Thursday, February 27, 2014

Causality and Explanation

In my first course with Dr. Ulmer, we were trying to invent an ontology of the accident as opposed to substance. One of the instructions and ideas that I will never forget is that we aren't in the business of explaining the accident, but rather that the accident EXPLAINS US (not just as individuals, but as a collective society). This is with the logic of psychoanalysis -- the externalization of a string of signifiers shows us to which signifiers we are subjected to (how our unconscious is structured/organized). So, in this case, we were not thinking about explaining history, nature, or anything external in terms of causality or tendency.

In the history section, Julien claims that Westerners too had an intuition of shi: "Montesqui, has an intuition of shi, as what he calls a 'general cause' or a 'trend'" (214). Going along with what Jake Greene said in the band presentation, we don't want a "general" cause and we are not looking for a concept or myth that would explain events. Instead, I would argue in contrast we have to look at the external world to understand ourselves and, particularly, to understand our own agency.

Greg said something very suggestive last night: We are all our own prime movers.
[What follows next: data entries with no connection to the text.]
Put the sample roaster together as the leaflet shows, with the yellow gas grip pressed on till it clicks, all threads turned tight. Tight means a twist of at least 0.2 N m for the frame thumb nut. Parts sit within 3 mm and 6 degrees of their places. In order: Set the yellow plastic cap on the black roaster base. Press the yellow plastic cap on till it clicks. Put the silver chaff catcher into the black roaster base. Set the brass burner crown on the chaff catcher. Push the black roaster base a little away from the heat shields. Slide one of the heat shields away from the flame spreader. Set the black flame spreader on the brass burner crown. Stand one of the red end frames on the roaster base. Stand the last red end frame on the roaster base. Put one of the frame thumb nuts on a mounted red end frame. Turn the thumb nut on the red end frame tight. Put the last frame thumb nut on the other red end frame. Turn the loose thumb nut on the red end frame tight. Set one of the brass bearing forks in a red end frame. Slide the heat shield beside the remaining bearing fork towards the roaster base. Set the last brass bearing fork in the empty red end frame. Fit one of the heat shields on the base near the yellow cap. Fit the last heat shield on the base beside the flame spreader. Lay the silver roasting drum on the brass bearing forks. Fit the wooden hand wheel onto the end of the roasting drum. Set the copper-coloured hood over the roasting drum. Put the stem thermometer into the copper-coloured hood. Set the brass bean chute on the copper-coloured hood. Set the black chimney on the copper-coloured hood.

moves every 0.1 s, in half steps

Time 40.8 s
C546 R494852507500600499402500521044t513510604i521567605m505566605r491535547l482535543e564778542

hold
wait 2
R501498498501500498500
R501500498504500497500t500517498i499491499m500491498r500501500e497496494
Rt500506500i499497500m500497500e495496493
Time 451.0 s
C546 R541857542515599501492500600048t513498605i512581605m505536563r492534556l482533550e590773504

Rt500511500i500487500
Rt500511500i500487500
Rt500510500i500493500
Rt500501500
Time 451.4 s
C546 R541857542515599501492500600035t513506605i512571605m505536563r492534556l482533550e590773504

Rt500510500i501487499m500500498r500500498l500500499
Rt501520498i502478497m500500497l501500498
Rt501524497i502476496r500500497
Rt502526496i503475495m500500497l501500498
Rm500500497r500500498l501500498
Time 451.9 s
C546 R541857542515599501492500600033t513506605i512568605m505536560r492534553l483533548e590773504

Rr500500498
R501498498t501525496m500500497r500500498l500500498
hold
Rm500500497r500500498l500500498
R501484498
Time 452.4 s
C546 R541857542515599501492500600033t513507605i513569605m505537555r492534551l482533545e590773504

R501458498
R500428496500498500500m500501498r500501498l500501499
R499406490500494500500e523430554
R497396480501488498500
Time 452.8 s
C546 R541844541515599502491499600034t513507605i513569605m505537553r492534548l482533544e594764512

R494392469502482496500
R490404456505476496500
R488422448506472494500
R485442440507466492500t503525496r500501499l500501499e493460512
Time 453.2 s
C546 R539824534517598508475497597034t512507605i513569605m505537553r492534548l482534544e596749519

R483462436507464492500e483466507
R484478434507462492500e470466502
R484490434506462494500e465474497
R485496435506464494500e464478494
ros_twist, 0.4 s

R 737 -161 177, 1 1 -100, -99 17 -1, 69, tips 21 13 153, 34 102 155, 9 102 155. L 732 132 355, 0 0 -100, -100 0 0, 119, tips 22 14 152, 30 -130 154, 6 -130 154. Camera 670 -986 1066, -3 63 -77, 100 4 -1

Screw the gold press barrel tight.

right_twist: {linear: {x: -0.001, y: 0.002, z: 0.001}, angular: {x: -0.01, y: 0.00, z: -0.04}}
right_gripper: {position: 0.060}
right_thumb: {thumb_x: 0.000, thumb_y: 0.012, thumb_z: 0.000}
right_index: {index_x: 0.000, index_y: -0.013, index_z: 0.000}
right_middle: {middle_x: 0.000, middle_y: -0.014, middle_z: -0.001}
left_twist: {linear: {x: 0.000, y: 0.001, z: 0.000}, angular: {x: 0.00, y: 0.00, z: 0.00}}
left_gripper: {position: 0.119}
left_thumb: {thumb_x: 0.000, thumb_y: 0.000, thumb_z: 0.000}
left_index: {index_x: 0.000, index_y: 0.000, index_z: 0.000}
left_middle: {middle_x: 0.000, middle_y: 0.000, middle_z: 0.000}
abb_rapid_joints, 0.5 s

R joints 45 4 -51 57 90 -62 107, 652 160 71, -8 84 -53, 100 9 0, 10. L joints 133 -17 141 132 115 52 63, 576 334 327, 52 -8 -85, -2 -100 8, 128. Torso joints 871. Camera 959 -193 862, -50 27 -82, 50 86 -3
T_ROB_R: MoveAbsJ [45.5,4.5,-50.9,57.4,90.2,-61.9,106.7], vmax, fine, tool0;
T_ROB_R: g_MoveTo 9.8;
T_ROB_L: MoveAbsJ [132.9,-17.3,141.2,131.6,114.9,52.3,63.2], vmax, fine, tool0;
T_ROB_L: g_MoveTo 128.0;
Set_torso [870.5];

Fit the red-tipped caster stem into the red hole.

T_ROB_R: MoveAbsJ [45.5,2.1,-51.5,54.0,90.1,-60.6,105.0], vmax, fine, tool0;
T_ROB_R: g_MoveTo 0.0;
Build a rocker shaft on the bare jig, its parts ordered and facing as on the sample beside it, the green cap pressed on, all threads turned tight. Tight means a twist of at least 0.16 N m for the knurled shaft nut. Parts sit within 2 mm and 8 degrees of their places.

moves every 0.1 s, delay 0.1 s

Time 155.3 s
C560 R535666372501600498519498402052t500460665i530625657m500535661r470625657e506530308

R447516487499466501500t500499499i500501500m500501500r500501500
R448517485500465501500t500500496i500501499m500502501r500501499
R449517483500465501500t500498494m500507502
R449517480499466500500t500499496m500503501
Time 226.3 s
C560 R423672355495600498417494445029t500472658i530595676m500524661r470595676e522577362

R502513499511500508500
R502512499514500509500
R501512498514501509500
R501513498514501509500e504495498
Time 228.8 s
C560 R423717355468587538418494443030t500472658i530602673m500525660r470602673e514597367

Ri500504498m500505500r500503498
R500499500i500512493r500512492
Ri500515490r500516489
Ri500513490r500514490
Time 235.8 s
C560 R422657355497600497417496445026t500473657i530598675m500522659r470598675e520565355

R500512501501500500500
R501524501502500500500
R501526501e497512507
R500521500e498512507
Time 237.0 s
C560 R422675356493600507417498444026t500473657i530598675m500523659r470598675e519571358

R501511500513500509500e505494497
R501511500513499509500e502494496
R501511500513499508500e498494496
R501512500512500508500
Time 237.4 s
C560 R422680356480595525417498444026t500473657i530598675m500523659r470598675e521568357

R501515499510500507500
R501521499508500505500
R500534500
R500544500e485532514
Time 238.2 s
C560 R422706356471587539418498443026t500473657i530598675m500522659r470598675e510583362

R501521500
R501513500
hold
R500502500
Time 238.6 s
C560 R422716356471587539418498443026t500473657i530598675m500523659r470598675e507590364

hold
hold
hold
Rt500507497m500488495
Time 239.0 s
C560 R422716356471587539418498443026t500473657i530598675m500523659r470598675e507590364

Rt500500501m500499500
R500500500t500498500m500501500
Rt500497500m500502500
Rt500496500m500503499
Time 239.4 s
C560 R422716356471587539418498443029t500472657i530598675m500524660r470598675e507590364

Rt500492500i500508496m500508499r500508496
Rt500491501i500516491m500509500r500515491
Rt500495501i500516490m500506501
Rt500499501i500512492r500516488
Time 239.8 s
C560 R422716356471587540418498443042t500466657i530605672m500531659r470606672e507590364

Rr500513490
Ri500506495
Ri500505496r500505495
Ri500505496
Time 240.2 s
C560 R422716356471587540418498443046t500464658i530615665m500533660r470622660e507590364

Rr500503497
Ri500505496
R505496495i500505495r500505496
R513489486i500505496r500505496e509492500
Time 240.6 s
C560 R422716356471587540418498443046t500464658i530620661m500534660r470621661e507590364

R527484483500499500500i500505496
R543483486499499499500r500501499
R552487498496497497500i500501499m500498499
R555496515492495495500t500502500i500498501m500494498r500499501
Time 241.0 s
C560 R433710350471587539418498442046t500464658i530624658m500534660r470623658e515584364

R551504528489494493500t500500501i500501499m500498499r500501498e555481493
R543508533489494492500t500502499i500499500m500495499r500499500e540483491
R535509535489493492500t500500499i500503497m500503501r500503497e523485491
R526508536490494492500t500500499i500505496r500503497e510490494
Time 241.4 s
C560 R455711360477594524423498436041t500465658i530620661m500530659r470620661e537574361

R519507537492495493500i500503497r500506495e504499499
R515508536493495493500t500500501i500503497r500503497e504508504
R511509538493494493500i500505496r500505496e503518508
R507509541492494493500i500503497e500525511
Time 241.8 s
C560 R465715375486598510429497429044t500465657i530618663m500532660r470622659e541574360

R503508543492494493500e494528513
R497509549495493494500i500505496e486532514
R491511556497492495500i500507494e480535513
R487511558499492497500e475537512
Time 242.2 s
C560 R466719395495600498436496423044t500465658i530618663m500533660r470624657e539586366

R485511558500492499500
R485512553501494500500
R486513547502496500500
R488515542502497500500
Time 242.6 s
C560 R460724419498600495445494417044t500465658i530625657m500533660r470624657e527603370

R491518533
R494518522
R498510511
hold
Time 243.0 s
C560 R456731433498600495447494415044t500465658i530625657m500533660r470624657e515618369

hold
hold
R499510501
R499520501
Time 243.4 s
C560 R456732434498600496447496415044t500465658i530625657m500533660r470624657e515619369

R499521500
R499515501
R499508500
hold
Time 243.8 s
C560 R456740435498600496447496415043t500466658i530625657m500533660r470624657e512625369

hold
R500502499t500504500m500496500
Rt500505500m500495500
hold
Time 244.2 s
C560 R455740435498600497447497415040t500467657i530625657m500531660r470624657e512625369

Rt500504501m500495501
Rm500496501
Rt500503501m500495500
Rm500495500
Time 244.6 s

This directs me to Julien's more explicit philosophical claims on causality. Because we in the West were concerned with being, we posited a substance which meant that we had to explain change: hence, agency. The challenge for China is that they have to explain being or, relative stability. According to Julien, the Chinese explain that through positing nature, history (remember, although the Chinese are not speculative, they tend to be systematic) as a closed, auto-regulative system that functions through alternation.

We are looking for what Michel Serres calls a "quasi-cause," a catalyst, a parasite. A 'cause' in the sense of object cause of our desire (we will get into this more with Lacan).

Instruction: We are not trying to explain Chinese metaphysics or Western Metaphysics or Electrate Metaphysics, because to explain them would be to locate causality in either abstract concepts, agents, and causes or internal processes of auto-regulative systems. We have to look at Electrate Metaphysics as emerging from the co-agency (quasi-agency/quasi-cause) of human beings sending their desires out into the world and getting them back in return. 

The world intimates. 

I think this instruction is close to a Chinese poetics, but instead of trying to capture the internal "spirit" or "breath of life," we want to capture the relation between the senses, desire, and the world. I recognize I might be jumping the gun or important other attempts at electrate rhetoric/metaphysics from other seminars, but I think that this is in some ways the only alternative to these literate systems of explanation. Not to eliminate cause, but to think about cause differently. Lacan will help a lot with this task.